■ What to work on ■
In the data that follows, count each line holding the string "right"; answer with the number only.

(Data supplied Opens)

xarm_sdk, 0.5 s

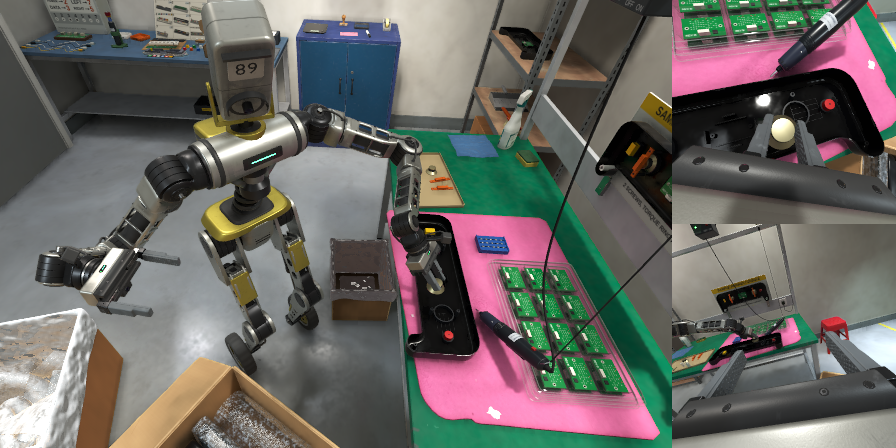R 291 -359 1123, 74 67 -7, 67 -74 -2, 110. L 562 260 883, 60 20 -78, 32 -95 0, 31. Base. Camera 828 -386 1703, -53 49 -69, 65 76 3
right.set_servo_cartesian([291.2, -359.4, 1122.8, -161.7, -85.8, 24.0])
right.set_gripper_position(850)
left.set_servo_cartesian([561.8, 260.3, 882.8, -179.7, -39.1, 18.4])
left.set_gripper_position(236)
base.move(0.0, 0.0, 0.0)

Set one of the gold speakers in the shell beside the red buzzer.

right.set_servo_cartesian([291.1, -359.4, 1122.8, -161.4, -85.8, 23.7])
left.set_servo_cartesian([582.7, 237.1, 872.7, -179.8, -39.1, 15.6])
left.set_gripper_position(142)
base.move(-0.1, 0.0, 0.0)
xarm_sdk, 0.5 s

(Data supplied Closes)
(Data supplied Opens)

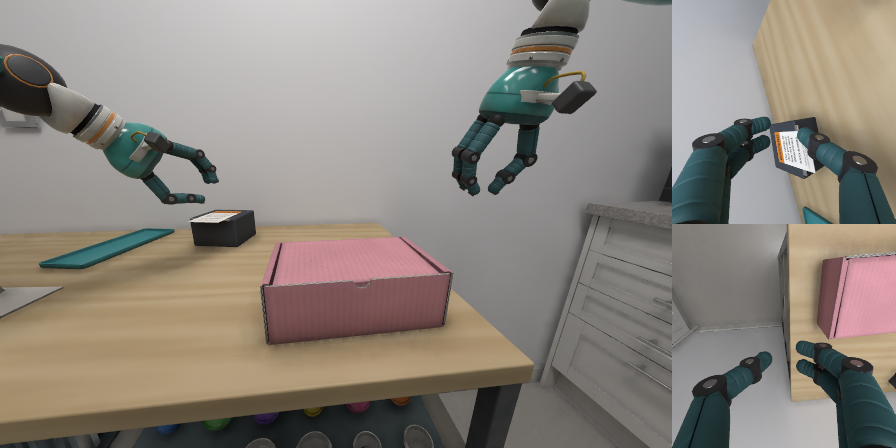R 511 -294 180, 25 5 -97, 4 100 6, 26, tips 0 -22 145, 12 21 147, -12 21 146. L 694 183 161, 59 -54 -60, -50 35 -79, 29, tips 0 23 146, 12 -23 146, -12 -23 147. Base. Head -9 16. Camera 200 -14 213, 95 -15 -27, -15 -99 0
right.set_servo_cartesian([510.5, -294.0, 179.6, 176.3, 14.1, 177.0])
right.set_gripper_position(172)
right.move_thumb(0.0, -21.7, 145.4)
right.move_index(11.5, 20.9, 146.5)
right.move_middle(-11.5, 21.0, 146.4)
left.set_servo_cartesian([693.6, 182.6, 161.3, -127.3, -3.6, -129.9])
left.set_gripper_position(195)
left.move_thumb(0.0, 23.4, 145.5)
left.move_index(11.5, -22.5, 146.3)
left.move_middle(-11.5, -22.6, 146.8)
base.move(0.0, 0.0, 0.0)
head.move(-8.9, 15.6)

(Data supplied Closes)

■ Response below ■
8